MrBandersnatch (544818) | more than 4 years ago | (#30792434)

lke, rally der bestest ways like ter learn a puter inglish isit!!!??!?!

Seriously though, poor AI; if I had a gun I'd go and put it out of its misery.

Once this thing hits Encyclopedia Dramatica... (1)

xenophrak (457095) | more than 4 years ago | (#30792446)

...it will forever be stuck at the level of a retarded 8 year old. Or the level of a normal 4-chan user.

Re:Once this thing hits Encyclopedia Dramatica... (1)

game kid (805301) | more than 4 years ago | (#30792894)

But you repeat yourself.

Re:Once this thing hits Encyclopedia Dramatica... (1)

MooUK (905450) | more than 4 years ago | (#30793126)

Same thing.

Re:Once this thing hits Encyclopedia Dramatica... (1)

MrBandersnatch (544818) | more than 4 years ago | (#30793136)

You're giving 4chan users credit for a lot of maturity there....

Re:Once this thing hits Encyclopedia Dramatica... (0)

Anonymous Coward | more than 4 years ago | (#30795214)

But you repeat yourself

Obligatory (1)

Palpatine_li (1547707) | more than 4 years ago | (#30792512)

...should we start welcoming the Mailman (as in True Names)?

I think AI needs a 3d imagination to know English (2, Interesting)

CrazyJim1 (809850) | more than 4 years ago | (#30792522)

Once a computer understands 3d objects with English names, it can then have an imagination to know how these objects interact with each other. Of course writing imagination space that simulates real life is exceedingly difficult and I don't see anyone doing it for several years if not a decade just to start.

Re:I think AI needs a 3d imagination to know Engli (1)

Extremus (1043274) | more than 4 years ago | (#30793502)

Similar things have been done in the past. However, this kind of approach still is an active research topic.

Re:I think AI needs a 3d imagination to know Engli (2)

Extremus (1043274) | more than 4 years ago | (#30793600)
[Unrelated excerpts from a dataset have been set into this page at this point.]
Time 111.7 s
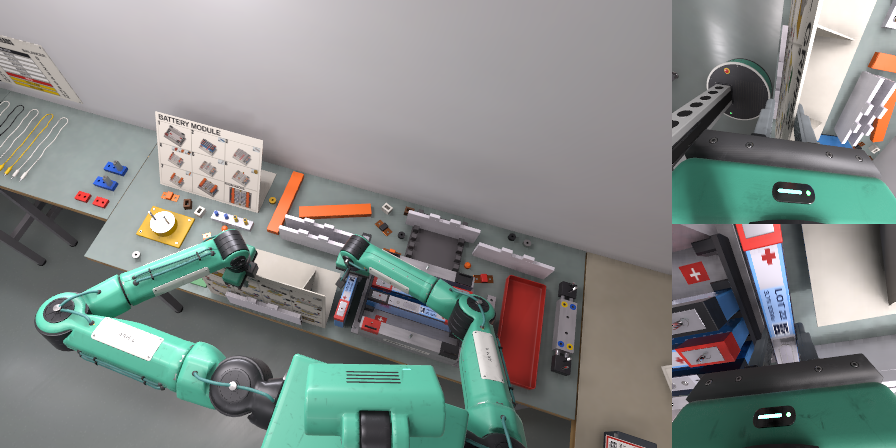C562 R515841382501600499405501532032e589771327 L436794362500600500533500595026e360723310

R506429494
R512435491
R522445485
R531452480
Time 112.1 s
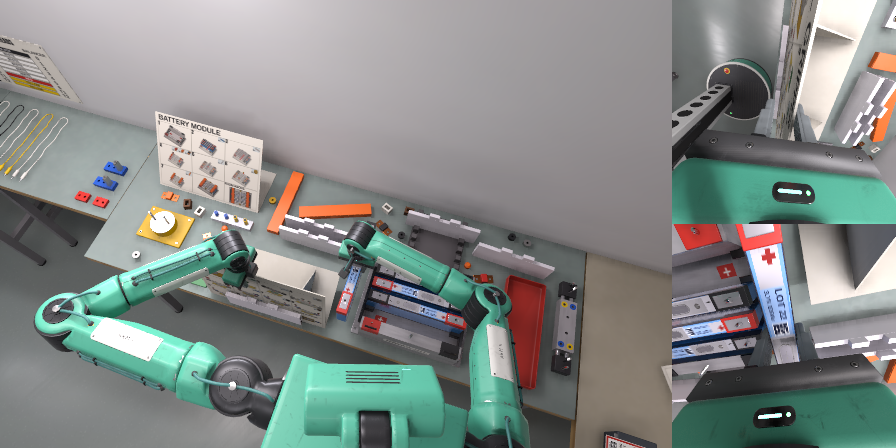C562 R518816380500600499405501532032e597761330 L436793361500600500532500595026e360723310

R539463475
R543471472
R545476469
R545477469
Sorry for replying myself. I forgot to finish my comment. In fact, this problem is related to the Symbol Grounding Problem. It addresses the issue of "grounding" symbols (like words) into their sensory representation, e.g., the symbol "triangle" into the raw pixel representation of a triangle. In the case of symbols about visual objects, some researchers used intermediary 3d abstraction of sensory data, mapping the symbols to these intermediary representations. It is a hot research topic since 80's.
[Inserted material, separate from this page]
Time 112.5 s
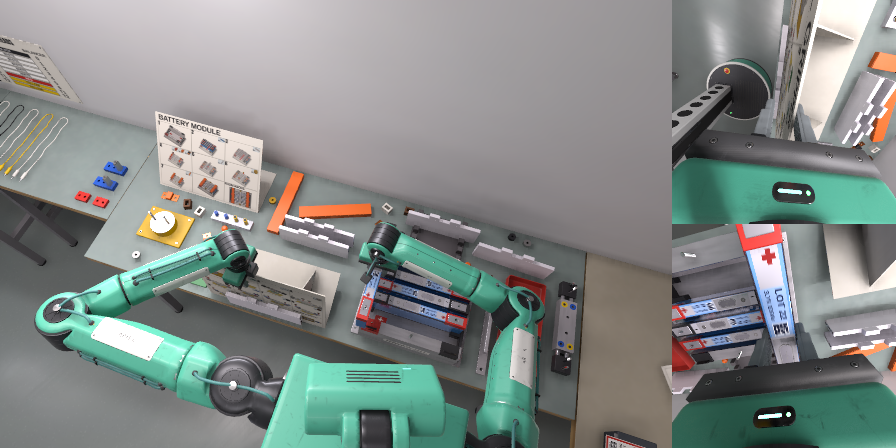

Re:I think AI needs a 3d imagination to know Engli (0)

Anonymous Coward | more than 4 years ago | (#30793826)

It addresses the issue of "grounding" symbols (like words) into their sensory representation, e.g., the symbol "triangle" into the raw pixel representation of a triangle.

You're not really justified in calling it "the ... representation of a triangle". It isn't unique. An upside-down triangle is still a triangle. A blue triangle is still a triangle.

This gets messy fast, since you're really mapping words into equivalence classes of representations. But then, they really aren't equivalence classes. In particular, they aren't disjoint. Is a blue triangle going to live in the equivalence class for blue? Or for triangles? It can't be in both, but it is.

Test it (1)

Jorl17 (1716772) | more than 4 years ago | (#30792524)

Show it only Porn-alike text. Let's see what it learns...

while (1) (2, Funny)

Lije Baley (88936) | more than 4 years ago | (#30792530)

Yeah, I've coded an infinite loop a few times, how come I never made the headlines on Slashdot?

Re:while (1) (1)

Velodra (1443121) | more than 4 years ago | (#30792796)

The point is not that the program never stops running, but that it never stops learning.

Re:while (1) (1)

Lije Baley (88936) | more than 4 years ago | (#30793092)

Sorry, but I really can't be bothered to read past the highlighted words in the first sentence of the summary.

Pruning (2, Interesting)

NonSequor (230139) | more than 4 years ago | (#30792540)

In general I find that the quality of a data set tends to be determined by the number (and quality) of man hours that go into maintaining it. Every database accumulates spurious entries and if they aren't removed the data loses it's integrity.

I'm very skeptical of the idea that this thing is going to keep taking input forever and accumulate a usable data set unless an army of student labor is press-ganged to prune it.

Re:Pruning (1)

gbutler69 (910166) | more than 4 years ago | (#30793122)

Yes, this is both what is wrong with most people as well as society in general. Most people have too many erroneous data points burned into their brains for them to be able to have anything approaching a useful thought.

Re:Pruning (1)

mhelander (1307061) | more than 4 years ago | (#30793632)

But it is potentially much easier for a computer to identify and address conflicting data points than for a human who, for some reason, seems susceptible to blinding themselves to such issues (cognitive dissonance).

When you have three data points, one claiming George Washington was a human, another claiming George Washington had 50 arms and a third claiming it is highly unusual for humans to have more than two arms (and more than ten arms would be unheard of), the computer could easily detect the logical conflict, flag data points as inconsistent and have a good idea for a topic about which to research more facts, potentially to establish sophisticated probabilities as to which claim is more likely to be bogus than the other.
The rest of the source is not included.